Shiga toxin-producing Escherichia coli (STEC) belonging to the serogroup O91 are among the most common non-O157 STEC serogroups associated with human illness in Europe.

This study aimed to analyze the virulence factors, antimicrobial resistance genes and phylogenetic relatedness among 48 clinical STEC O91 isolates collected during 2003-2019 in Switzerland. The isolates were subjected to whole genome sequencing using short-read sequencing technologies and a subset of isolates additionally to long-read sequencing. They belonged to O91:H10 (n=6), O91:H14 (n=40), and O91:H21 (n=2). Multilocus sequence typing showed that the O91:H10 isolates all belonged to sequence type (ST)641, while the O91:H14 isolates were assigned to ST33, ST9700, or were non-typeable. Both O91:H21 isolates belonged to ST442. Shiga toxin gene stx1a was the most common Shiga toxin gene subtype among the isolates, followed by stx2b, stx2d and stx2a. All isolates were LEE-negative and carried one or two copies of the IrgA adhesin gene iha. In a subset of long-read sequenced isolates, modules of the Locus of Adhesion and Autoaggregation pathogenicity island (LAA-PAI) carrying iha and other genes such as hes, lesP or agn43 were identified. A large proportion of STEC O91:H14 carried the subtilase cytotoxin gene subA, colicin genes (cba, cea, cib and cma) or microcin genes (mcmA, mchB, mchC and mchF). STEC O91:H14 were further distinguished from STEC O91:H10/H21 by one or more virulence factors found in extraintestinal pathogenic E. coli (ExPEC), including hlyF, iucC/iutA, kpsE and traT. The hlyF gene was identified on a novel mosaic plasmid that was unrelated to hlyF+ plasmids described previously in STEC.
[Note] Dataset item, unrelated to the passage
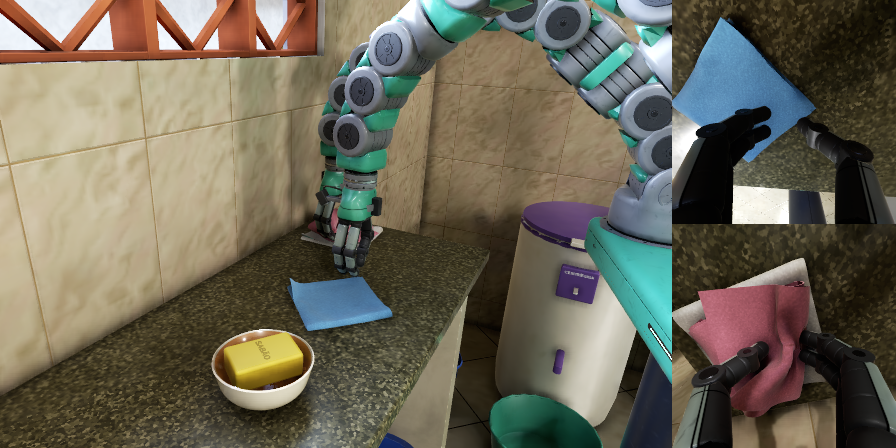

Core genome phylogenetic analysis revealed that STEC O91:H10 and STEC O91:H21 were clonally conserved, whereas STEC O91:H14 were clonally diverse.

Among three STEC O91:H14 isolates, a number of resistance genes were identified, including genes that mediate resistance to aminoglycosides (aadA, aadA2, aadA9, aadA23, aph(3'')-Ib and aph(6)-Id), chloramphenicol (cmlA), sulfonamides (sul2 and sul3), and trimethoprim (drfA12). Our data contribute to understanding the genetic diversity and differing levels of virulence potential within the STEC O91 serogroup.